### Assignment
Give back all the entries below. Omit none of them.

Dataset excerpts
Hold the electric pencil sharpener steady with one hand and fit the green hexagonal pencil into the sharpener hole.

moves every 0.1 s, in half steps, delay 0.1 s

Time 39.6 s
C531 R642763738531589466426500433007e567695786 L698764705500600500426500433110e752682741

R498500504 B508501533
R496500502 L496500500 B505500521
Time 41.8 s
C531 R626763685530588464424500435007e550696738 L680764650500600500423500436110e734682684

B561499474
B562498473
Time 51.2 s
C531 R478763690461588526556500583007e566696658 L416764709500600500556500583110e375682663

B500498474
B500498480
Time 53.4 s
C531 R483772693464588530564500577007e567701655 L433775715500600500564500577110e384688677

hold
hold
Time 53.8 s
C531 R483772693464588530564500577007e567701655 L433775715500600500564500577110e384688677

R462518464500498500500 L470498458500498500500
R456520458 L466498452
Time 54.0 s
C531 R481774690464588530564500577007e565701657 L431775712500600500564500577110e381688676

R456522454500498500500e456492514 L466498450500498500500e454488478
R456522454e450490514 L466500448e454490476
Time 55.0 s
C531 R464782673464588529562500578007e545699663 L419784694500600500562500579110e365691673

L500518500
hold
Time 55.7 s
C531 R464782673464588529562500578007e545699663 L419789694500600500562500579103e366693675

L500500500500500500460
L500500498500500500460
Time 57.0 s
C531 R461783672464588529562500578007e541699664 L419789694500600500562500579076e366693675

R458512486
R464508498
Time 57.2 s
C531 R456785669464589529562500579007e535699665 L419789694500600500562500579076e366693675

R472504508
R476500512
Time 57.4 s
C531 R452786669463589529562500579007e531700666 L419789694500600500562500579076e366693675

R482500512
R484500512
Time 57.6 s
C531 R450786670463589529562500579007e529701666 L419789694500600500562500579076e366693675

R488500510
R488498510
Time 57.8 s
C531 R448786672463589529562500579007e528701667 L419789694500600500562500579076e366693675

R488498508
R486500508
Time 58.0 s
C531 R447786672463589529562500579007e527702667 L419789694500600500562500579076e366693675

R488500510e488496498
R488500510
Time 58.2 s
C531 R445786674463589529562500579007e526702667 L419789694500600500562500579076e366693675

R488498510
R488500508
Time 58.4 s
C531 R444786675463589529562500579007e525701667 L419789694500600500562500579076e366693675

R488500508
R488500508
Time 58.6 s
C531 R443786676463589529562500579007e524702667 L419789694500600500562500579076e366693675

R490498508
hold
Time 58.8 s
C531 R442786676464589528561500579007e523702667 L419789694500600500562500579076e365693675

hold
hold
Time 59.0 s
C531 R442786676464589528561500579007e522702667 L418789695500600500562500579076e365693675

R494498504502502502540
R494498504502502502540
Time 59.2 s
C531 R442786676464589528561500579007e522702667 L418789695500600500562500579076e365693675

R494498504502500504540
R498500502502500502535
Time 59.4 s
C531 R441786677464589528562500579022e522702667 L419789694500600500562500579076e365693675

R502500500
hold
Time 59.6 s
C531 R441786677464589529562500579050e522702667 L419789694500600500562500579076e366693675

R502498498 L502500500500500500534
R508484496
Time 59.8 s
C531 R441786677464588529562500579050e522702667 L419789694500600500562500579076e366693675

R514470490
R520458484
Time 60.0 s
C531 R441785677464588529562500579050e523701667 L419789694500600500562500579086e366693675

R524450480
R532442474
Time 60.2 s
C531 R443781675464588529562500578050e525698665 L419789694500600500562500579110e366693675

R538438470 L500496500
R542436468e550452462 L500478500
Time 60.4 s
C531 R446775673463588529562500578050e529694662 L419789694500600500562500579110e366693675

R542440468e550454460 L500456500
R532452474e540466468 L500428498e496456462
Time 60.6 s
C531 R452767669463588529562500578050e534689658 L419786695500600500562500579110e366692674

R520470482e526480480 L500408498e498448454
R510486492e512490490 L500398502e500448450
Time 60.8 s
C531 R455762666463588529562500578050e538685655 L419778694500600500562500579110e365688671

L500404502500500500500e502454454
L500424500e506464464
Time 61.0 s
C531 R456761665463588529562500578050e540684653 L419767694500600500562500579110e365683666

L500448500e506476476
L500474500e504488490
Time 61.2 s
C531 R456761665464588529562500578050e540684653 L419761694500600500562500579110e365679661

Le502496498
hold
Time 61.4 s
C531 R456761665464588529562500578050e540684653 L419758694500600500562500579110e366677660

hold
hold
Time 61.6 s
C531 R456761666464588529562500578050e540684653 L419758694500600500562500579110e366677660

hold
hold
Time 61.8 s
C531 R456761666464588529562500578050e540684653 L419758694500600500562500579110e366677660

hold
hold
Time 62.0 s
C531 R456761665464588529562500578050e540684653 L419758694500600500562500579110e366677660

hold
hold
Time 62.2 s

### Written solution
Hold the electric pencil sharpener steady with one hand and fit the green hexagonal pencil into the sharpener hole.

moves every 0.1 s, in half steps, delay 0.1 s

Time 39.6 s
C531 R642763738531589466426500433007e567695786 L698764705500600500426500433110e752682741

R498500504 B508501533
R496500502 L496500500 B505500521
Time 41.8 s
C531 R626763685530588464424500435007e550696738 L680764650500600500423500436110e734682684

B561499474
B562498473
Time 51.2 s
C531 R478763690461588526556500583007e566696658 L416764709500600500556500583110e375682663

B500498474
B500498480
Time 53.4 s
C531 R483772693464588530564500577007e567701655 L433775715500600500564500577110e384688677

hold
hold
Time 53.8 s
C531 R483772693464588530564500577007e567701655 L433775715500600500564500577110e384688677

R462518464500498500500 L470498458500498500500
R456520458 L466498452
Time 54.0 s
C531 R481774690464588530564500577007e565701657 L431775712500600500564500577110e381688676

R456522454500498500500e456492514 L466498450500498500500e454488478
R456522454e450490514 L466500448e454490476
Time 55.0 s
C531 R464782673464588529562500578007e545699663 L419784694500600500562500579110e365691673

L500518500
hold
Time 55.7 s
C531 R464782673464588529562500578007e545699663 L419789694500600500562500579103e366693675

L500500500500500500460
L500500498500500500460
Time 57.0 s
C531 R461783672464588529562500578007e541699664 L419789694500600500562500579076e366693675

R458512486
R464508498
Time 57.2 s
C531 R456785669464589529562500579007e535699665 L419789694500600500562500579076e366693675

R472504508
R476500512
Time 57.4 s
C531 R452786669463589529562500579007e531700666 L419789694500600500562500579076e366693675

R482500512
R484500512
Time 57.6 s
C531 R450786670463589529562500579007e529701666 L419789694500600500562500579076e366693675

R488500510
R488498510
Time 57.8 s
C531 R448786672463589529562500579007e528701667 L419789694500600500562500579076e366693675

R488498508
R486500508
Time 58.0 s
C531 R447786672463589529562500579007e527702667 L419789694500600500562500579076e366693675

R488500510e488496498
R488500510
Time 58.2 s
C531 R445786674463589529562500579007e526702667 L419789694500600500562500579076e366693675

R488498510
R488500508
Time 58.4 s
C531 R444786675463589529562500579007e525701667 L419789694500600500562500579076e366693675

R488500508
R488500508
Time 58.6 s
C531 R443786676463589529562500579007e524702667 L419789694500600500562500579076e366693675

R490498508
hold
Time 58.8 s
C531 R442786676464589528561500579007e523702667 L419789694500600500562500579076e365693675

hold
hold
Time 59.0 s
C531 R442786676464589528561500579007e522702667 L418789695500600500562500579076e365693675

R494498504502502502540
R494498504502502502540
Time 59.2 s
C531 R442786676464589528561500579007e522702667 L418789695500600500562500579076e365693675

R494498504502500504540
R498500502502500502535
Time 59.4 s
C531 R441786677464589528562500579022e522702667 L419789694500600500562500579076e365693675

R502500500
hold
Time 59.6 s
C531 R441786677464589529562500579050e522702667 L419789694500600500562500579076e366693675

R502498498 L502500500500500500534
R508484496
Time 59.8 s
C531 R441786677464588529562500579050e522702667 L419789694500600500562500579076e366693675

R514470490
R520458484
Time 60.0 s
C531 R441785677464588529562500579050e523701667 L419789694500600500562500579086e366693675

R524450480
R532442474
Time 60.2 s
C531 R443781675464588529562500578050e525698665 L419789694500600500562500579110e366693675

R538438470 L500496500
R542436468e550452462 L500478500
Time 60.4 s
C531 R446775673463588529562500578050e529694662 L419789694500600500562500579110e366693675

R542440468e550454460 L500456500
R532452474e540466468 L500428498e496456462
Time 60.6 s
C531 R452767669463588529562500578050e534689658 L419786695500600500562500579110e366692674

R520470482e526480480 L500408498e498448454
R510486492e512490490 L500398502e500448450
Time 60.8 s
C531 R455762666463588529562500578050e538685655 L419778694500600500562500579110e365688671

L500404502500500500500e502454454
L500424500e506464464
Time 61.0 s
C531 R456761665463588529562500578050e540684653 L419767694500600500562500579110e365683666

L500448500e506476476
L500474500e504488490
Time 61.2 s
C531 R456761665464588529562500578050e540684653 L419761694500600500562500579110e365679661

Le502496498
hold
Time 61.4 s
C531 R456761665464588529562500578050e540684653 L419758694500600500562500579110e366677660

hold
hold
Time 61.6 s
C531 R456761666464588529562500578050e540684653 L419758694500600500562500579110e366677660

hold
hold
Time 61.8 s
C531 R456761666464588529562500578050e540684653 L419758694500600500562500579110e366677660

hold
hold
Time 62.0 s
C531 R456761665464588529562500578050e540684653 L419758694500600500562500579110e366677660

hold
hold
Time 62.2 s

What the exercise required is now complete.